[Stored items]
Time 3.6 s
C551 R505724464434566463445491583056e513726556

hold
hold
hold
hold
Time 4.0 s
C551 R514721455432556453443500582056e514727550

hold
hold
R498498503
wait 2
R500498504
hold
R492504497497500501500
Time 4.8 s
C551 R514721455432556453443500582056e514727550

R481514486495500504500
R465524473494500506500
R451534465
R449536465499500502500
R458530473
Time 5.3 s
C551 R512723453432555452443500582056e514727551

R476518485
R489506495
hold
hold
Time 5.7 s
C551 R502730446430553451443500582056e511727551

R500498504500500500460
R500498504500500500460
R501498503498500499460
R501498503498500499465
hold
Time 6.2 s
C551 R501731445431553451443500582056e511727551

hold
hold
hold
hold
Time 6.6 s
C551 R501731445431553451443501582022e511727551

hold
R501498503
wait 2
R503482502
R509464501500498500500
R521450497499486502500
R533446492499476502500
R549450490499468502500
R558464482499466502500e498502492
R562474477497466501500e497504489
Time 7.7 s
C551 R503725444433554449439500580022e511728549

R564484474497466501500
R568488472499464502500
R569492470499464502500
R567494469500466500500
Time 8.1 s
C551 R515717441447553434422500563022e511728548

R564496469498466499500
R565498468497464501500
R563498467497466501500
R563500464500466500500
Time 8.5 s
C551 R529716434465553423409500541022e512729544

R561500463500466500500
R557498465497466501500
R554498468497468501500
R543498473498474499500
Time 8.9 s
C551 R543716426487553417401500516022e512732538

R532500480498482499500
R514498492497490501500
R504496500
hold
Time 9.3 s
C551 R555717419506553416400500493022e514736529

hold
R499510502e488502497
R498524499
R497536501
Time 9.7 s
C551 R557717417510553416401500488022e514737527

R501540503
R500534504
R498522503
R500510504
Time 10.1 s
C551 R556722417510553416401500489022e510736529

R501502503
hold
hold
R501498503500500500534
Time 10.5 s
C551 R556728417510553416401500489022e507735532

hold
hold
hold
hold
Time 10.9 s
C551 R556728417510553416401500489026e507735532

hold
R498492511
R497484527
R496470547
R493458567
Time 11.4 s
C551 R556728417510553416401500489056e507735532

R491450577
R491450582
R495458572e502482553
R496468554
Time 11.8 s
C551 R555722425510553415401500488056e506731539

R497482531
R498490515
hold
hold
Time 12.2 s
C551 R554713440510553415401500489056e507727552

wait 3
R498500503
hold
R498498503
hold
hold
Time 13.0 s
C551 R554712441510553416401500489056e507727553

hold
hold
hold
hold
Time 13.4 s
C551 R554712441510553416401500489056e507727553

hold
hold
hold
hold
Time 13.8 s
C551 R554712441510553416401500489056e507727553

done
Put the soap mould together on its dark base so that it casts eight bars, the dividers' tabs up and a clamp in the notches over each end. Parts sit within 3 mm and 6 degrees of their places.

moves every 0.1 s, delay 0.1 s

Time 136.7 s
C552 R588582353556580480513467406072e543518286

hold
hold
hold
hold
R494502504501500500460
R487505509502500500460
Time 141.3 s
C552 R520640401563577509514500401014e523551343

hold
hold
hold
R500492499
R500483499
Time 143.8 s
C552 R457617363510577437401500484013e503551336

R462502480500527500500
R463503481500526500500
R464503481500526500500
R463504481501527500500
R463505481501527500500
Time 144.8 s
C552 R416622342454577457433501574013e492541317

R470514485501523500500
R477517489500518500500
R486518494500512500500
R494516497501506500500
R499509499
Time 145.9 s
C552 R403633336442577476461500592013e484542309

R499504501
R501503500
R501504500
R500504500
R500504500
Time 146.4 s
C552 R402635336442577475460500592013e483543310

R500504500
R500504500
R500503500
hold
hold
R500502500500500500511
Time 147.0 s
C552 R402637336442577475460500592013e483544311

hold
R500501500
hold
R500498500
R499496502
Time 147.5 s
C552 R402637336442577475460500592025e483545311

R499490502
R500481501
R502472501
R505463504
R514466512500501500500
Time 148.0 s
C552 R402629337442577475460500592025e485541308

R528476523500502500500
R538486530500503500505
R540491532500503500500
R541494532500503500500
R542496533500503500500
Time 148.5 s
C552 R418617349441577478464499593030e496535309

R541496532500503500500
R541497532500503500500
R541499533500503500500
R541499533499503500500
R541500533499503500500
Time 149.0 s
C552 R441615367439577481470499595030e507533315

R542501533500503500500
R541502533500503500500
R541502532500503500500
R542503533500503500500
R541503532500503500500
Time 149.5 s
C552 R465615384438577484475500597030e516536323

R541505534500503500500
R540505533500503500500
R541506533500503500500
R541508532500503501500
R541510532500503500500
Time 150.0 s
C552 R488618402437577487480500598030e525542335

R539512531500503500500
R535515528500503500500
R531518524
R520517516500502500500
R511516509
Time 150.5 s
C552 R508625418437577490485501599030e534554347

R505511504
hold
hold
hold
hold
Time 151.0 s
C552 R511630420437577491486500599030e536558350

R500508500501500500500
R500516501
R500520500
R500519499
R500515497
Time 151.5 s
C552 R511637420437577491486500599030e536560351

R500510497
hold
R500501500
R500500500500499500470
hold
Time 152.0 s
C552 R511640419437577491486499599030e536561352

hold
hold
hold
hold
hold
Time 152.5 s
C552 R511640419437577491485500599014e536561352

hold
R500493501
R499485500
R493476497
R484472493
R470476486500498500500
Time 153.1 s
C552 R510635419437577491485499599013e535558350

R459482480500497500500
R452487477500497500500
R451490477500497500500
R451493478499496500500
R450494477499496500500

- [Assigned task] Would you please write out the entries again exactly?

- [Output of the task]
Time 3.6 s
C551 R505724464434566463445491583056e513726556

hold
hold
hold
hold
Time 4.0 s
C551 R514721455432556453443500582056e514727550

hold
hold
R498498503
wait 2
R500498504
hold
R492504497497500501500
Time 4.8 s
C551 R514721455432556453443500582056e514727550

R481514486495500504500
R465524473494500506500
R451534465
R449536465499500502500
R458530473
Time 5.3 s
C551 R512723453432555452443500582056e514727551

R476518485
R489506495
hold
hold
Time 5.7 s
C551 R502730446430553451443500582056e511727551

R500498504500500500460
R500498504500500500460
R501498503498500499460
R501498503498500499465
hold
Time 6.2 s
C551 R501731445431553451443500582056e511727551

hold
hold
hold
hold
Time 6.6 s
C551 R501731445431553451443501582022e511727551

hold
R501498503
wait 2
R503482502
R509464501500498500500
R521450497499486502500
R533446492499476502500
R549450490499468502500
R558464482499466502500e498502492
R562474477497466501500e497504489
Time 7.7 s
C551 R503725444433554449439500580022e511728549

R564484474497466501500
R568488472499464502500
R569492470499464502500
R567494469500466500500
Time 8.1 s
C551 R515717441447553434422500563022e511728548

R564496469498466499500
R565498468497464501500
R563498467497466501500
R563500464500466500500
Time 8.5 s
C551 R529716434465553423409500541022e512729544

R561500463500466500500
R557498465497466501500
R554498468497468501500
R543498473498474499500
Time 8.9 s
C551 R543716426487553417401500516022e512732538

R532500480498482499500
R514498492497490501500
R504496500
hold
Time 9.3 s
C551 R555717419506553416400500493022e514736529

hold
R499510502e488502497
R498524499
R497536501
Time 9.7 s
C551 R557717417510553416401500488022e514737527

R501540503
R500534504
R498522503
R500510504
Time 10.1 s
C551 R556722417510553416401500489022e510736529

R501502503
hold
hold
R501498503500500500534
Time 10.5 s
C551 R556728417510553416401500489022e507735532

hold
hold
hold
hold
Time 10.9 s
C551 R556728417510553416401500489026e507735532

hold
R498492511
R497484527
R496470547
R493458567
Time 11.4 s
C551 R556728417510553416401500489056e507735532

R491450577
R491450582
R495458572e502482553
R496468554
Time 11.8 s
C551 R555722425510553415401500488056e506731539

R497482531
R498490515
hold
hold
Time 12.2 s
C551 R554713440510553415401500489056e507727552

wait 3
R498500503
hold
R498498503
hold
hold
Time 13.0 s
C551 R554712441510553416401500489056e507727553

hold
hold
hold
hold
Time 13.4 s
C551 R554712441510553416401500489056e507727553

hold
hold
hold
hold
Time 13.8 s
C551 R554712441510553416401500489056e507727553

done
Put the soap mould together on its dark base so that it casts eight bars, the dividers' tabs up and a clamp in the notches over each end. Parts sit within 3 mm and 6 degrees of their places.

moves every 0.1 s, delay 0.1 s

Time 136.7 s
C552 R588582353556580480513467406072e543518286

hold
hold
hold
hold
R494502504501500500460
R487505509502500500460
Time 141.3 s
C552 R520640401563577509514500401014e523551343

hold
hold
hold
R500492499
R500483499
Time 143.8 s
C552 R457617363510577437401500484013e503551336

R462502480500527500500
R463503481500526500500
R464503481500526500500
R463504481501527500500
R463505481501527500500
Time 144.8 s
C552 R416622342454577457433501574013e492541317

R470514485501523500500
R477517489500518500500
R486518494500512500500
R494516497501506500500
R499509499
Time 145.9 s
C552 R403633336442577476461500592013e484542309

R499504501
R501503500
R501504500
R500504500
R500504500
Time 146.4 s
C552 R402635336442577475460500592013e483543310

R500504500
R500504500
R500503500
hold
hold
R500502500500500500511
Time 147.0 s
C552 R402637336442577475460500592013e483544311

hold
R500501500
hold
R500498500
R499496502
Time 147.5 s
C552 R402637336442577475460500592025e483545311

R499490502
R500481501
R502472501
R505463504
R514466512500501500500
Time 148.0 s
C552 R402629337442577475460500592025e485541308

R528476523500502500500
R538486530500503500505
R540491532500503500500
R541494532500503500500
R542496533500503500500
Time 148.5 s
C552 R418617349441577478464499593030e496535309

R541496532500503500500
R541497532500503500500
R541499533500503500500
R541499533499503500500
R541500533499503500500
Time 149.0 s
C552 R441615367439577481470499595030e507533315

R542501533500503500500
R541502533500503500500
R541502532500503500500
R542503533500503500500
R541503532500503500500
Time 149.5 s
C552 R465615384438577484475500597030e516536323

R541505534500503500500
R540505533500503500500
R541506533500503500500
R541508532500503501500
R541510532500503500500
Time 150.0 s
C552 R488618402437577487480500598030e525542335

R539512531500503500500
R535515528500503500500
R531518524
R520517516500502500500
R511516509
Time 150.5 s
C552 R508625418437577490485501599030e534554347

R505511504
hold
hold
hold
hold
Time 151.0 s
C552 R511630420437577491486500599030e536558350

R500508500501500500500
R500516501
R500520500
R500519499
R500515497
Time 151.5 s
C552 R511637420437577491486500599030e536560351

R500510497
hold
R500501500
R500500500500499500470
hold
Time 152.0 s
C552 R511640419437577491486499599030e536561352

hold
hold
hold
hold
hold
Time 152.5 s
C552 R511640419437577491485500599014e536561352

hold
R500493501
R499485500
R493476497
R484472493
R470476486500498500500
Time 153.1 s
C552 R510635419437577491485499599013e535558350

R459482480500497500500
R452487477500497500500
R451490477500497500500
R451493478499496500500
R450494477499496500500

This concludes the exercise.